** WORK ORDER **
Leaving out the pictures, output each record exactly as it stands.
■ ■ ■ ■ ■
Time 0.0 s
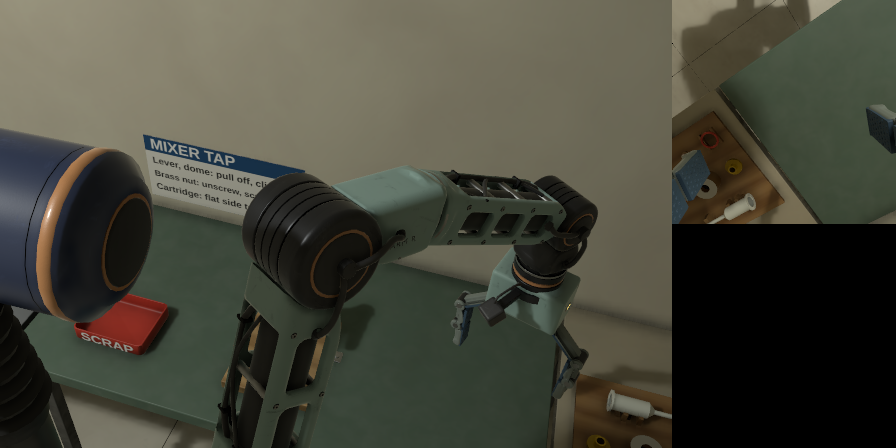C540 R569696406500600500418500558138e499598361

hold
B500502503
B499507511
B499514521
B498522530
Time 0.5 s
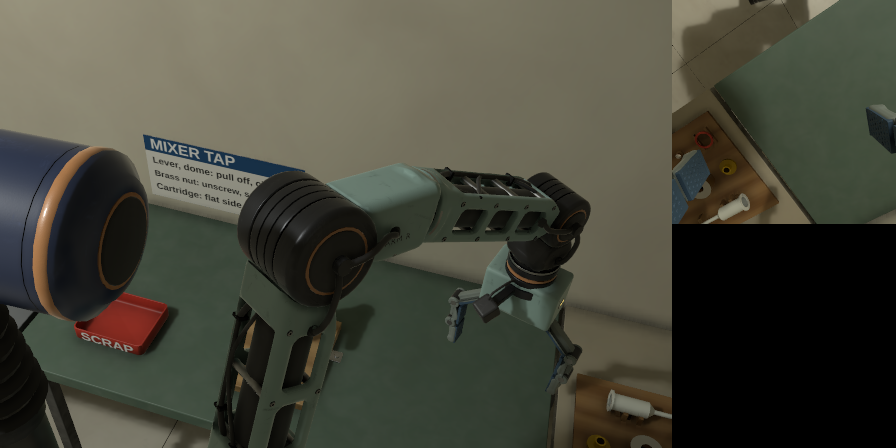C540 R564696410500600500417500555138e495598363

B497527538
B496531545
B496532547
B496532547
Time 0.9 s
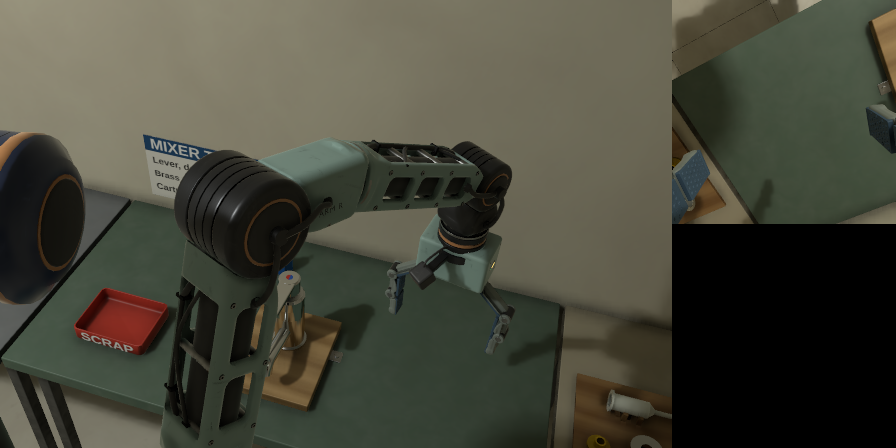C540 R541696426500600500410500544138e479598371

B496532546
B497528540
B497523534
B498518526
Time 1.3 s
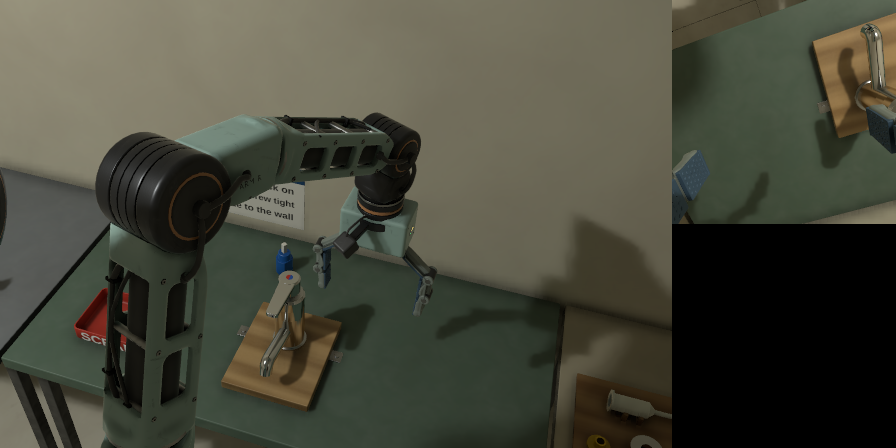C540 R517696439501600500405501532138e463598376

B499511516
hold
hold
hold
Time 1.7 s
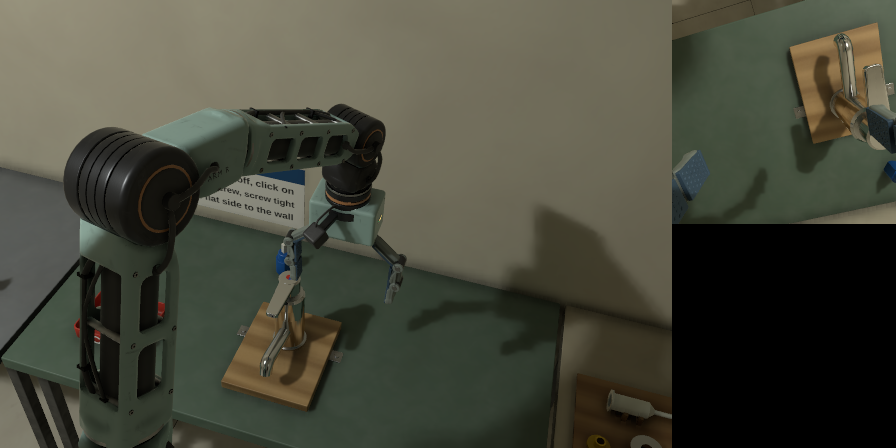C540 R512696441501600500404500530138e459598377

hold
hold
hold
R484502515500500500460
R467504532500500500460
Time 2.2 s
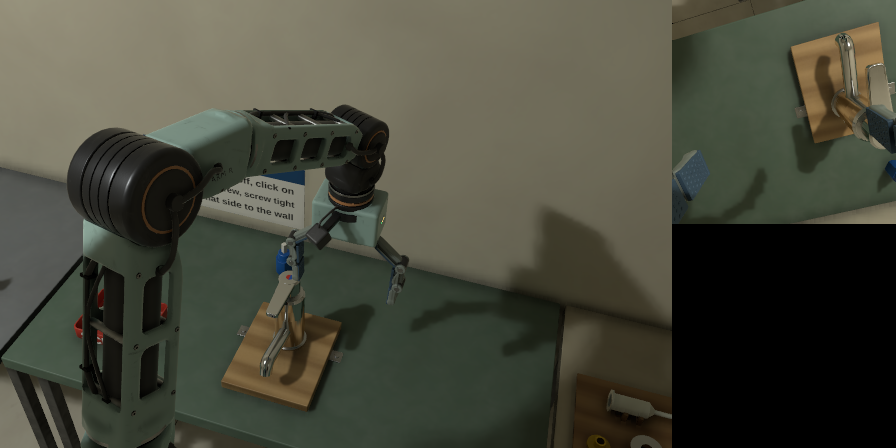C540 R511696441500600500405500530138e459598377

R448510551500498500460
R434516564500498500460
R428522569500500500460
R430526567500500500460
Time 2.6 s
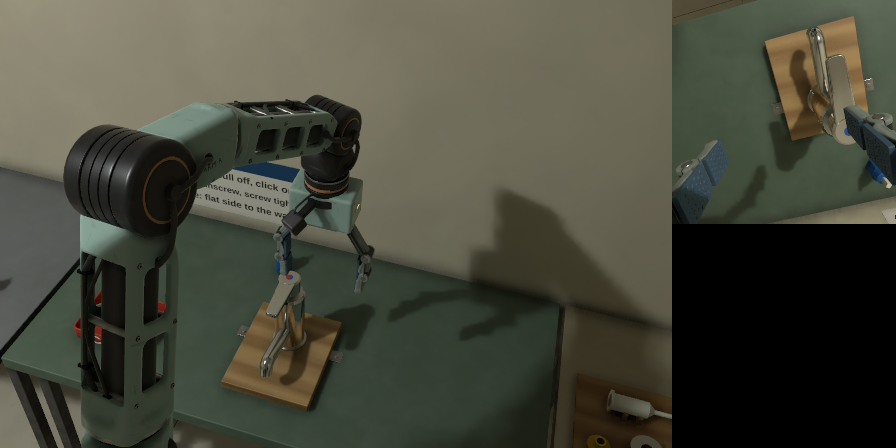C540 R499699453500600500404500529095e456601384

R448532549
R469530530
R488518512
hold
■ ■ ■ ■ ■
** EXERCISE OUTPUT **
Time 0.0 s
C540 R569696406500600500418500558138e499598361

hold
B500502503
B499507511
B499514521
B498522530
Time 0.5 s
C540 R564696410500600500417500555138e495598363

B497527538
B496531545
B496532547
B496532547
Time 0.9 s
C540 R541696426500600500410500544138e479598371

B496532546
B497528540
B497523534
B498518526
Time 1.3 s
C540 R517696439501600500405501532138e463598376

B499511516
hold
hold
hold
Time 1.7 s
C540 R512696441501600500404500530138e459598377

hold
hold
hold
R484502515500500500460
R467504532500500500460
Time 2.2 s
C540 R511696441500600500405500530138e459598377

R448510551500498500460
R434516564500498500460
R428522569500500500460
R430526567500500500460
Time 2.6 s
C540 R499699453500600500404500529095e456601384

R448532549
R469530530
R488518512
hold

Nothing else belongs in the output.